Answer to Question #91984 in Statistics and Probability for mki

The total number of ways to select 6 balls out of 5 with replacement is 5⁶.

All numbers on tokens are the same if and only if all selected balls have the same number,

there are 5 possibilities {1, 1, 1, 1, 1, 1}, {2, 2, 2, 2, 2, 2},..., {5, 5, 5, 5, 5, 5} to select balls with the same number, therefor the probability that all numbers on tokens in the jar are the same is 5/5⁶ = 1/5⁵ = 0.00032.
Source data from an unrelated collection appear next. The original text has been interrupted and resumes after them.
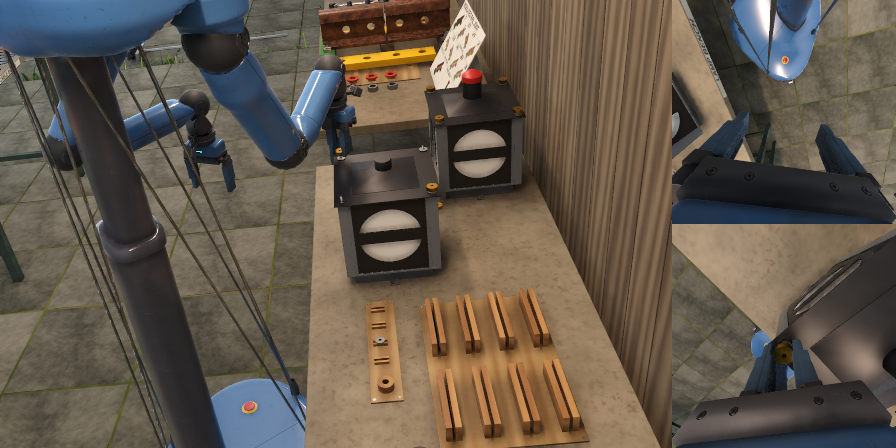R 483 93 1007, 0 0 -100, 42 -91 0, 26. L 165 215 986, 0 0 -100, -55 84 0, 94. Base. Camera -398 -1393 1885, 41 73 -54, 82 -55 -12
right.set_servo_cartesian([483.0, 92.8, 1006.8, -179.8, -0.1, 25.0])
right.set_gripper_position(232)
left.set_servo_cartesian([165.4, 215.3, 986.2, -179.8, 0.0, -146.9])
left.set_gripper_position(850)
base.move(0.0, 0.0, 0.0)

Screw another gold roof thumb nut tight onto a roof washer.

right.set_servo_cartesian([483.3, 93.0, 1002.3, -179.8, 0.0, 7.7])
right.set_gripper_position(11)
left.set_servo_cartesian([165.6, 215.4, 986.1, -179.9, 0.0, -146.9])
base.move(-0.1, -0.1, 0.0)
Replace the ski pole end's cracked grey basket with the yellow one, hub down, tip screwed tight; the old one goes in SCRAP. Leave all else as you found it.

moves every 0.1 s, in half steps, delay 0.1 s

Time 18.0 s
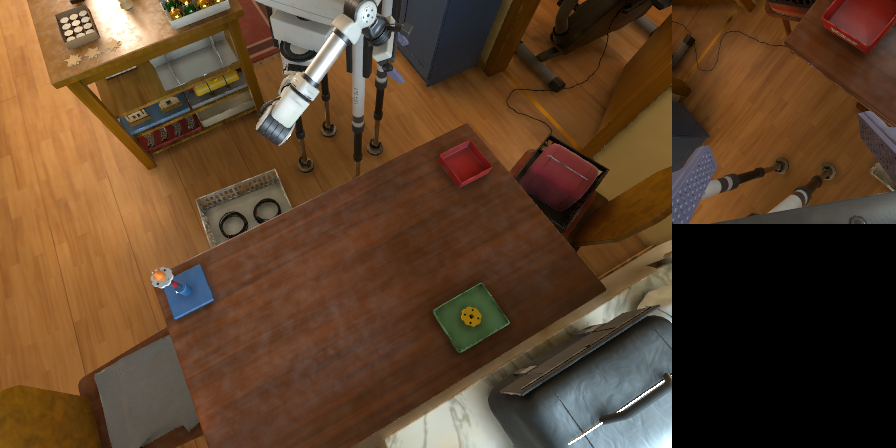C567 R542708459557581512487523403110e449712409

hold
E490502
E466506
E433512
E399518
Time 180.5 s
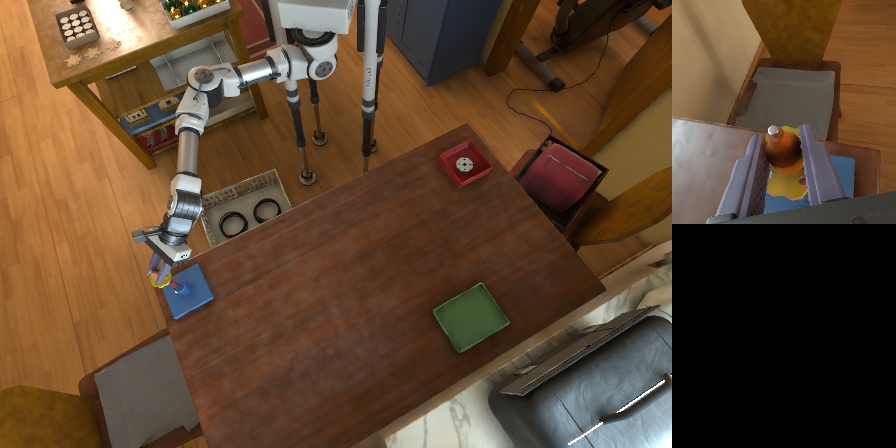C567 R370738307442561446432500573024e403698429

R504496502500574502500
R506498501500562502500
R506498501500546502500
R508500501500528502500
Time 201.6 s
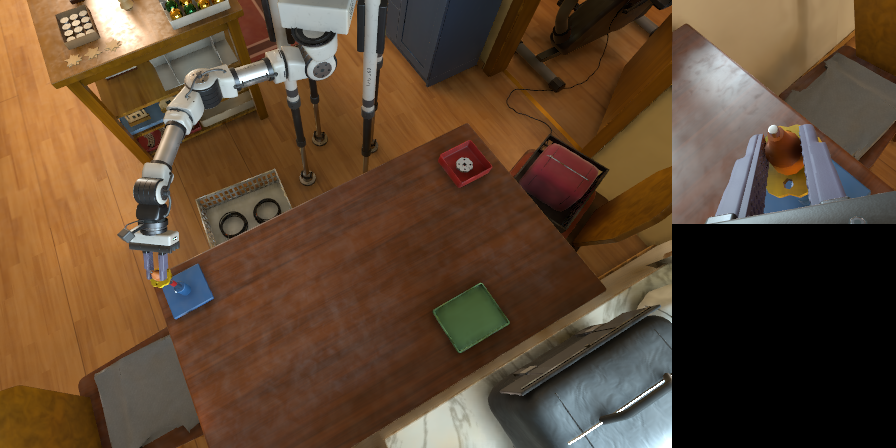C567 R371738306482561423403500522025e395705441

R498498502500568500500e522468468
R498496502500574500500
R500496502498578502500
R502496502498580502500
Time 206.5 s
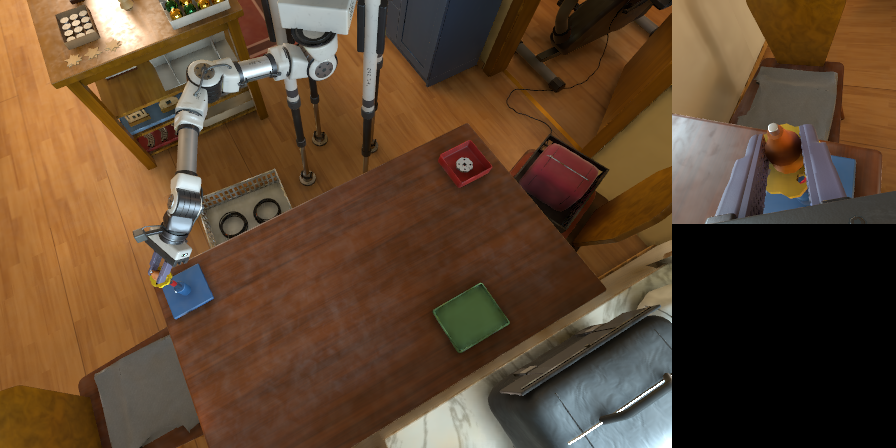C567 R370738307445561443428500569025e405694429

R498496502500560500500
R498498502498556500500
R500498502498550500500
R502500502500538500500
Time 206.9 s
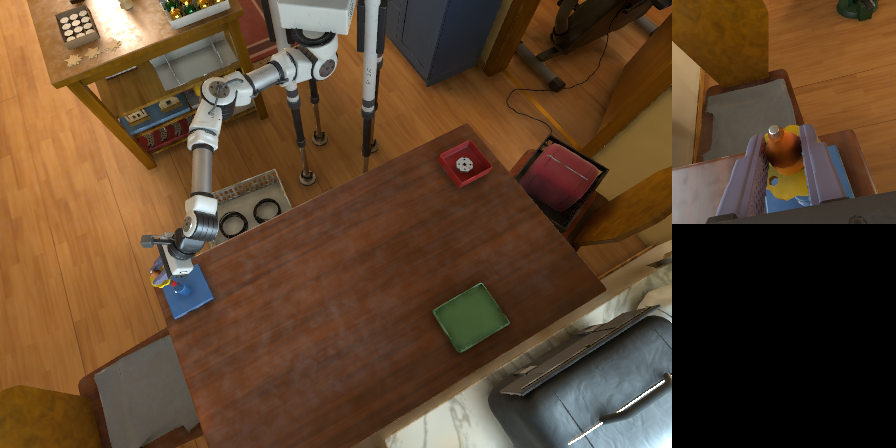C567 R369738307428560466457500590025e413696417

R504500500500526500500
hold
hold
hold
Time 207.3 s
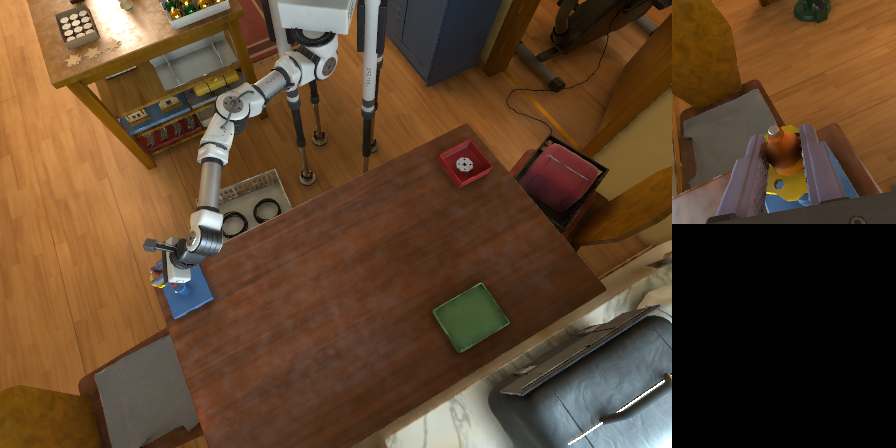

(In the case of sampling with replacement without ordering not all sequence of numbers in the jar have the same probability, for example there is only one way to select balls corresponding to the sequence {1, 1, 1, 1, 1, 1}, and 6 ways to select balls corresponding to the sequence {2, 1, 1, 1, 1, 1}.)

There are C(n + k - 1, k) k-combinations with repetitions from a set with n distinct elements (where C(m, l) is binomial coefficient), so there are C(5 + 6 - 1, 6) = C(10, 6) = 10!/(6!4!) = 210 combinations of numbers in the jar. If all unordered combinations have the same probability, then the probability that all numbers on tokens in the jar are the same is 5/210 = 1/42.

Answer: In the case of sampling with replacement with ordering the probability that all numbers on tokens in the jar are the same is 1/5⁵ = 0.00032,

In the case of sampling with replacement without ordering the probability that all numbers on tokens in the jar are the same is 5/210 = 1/42.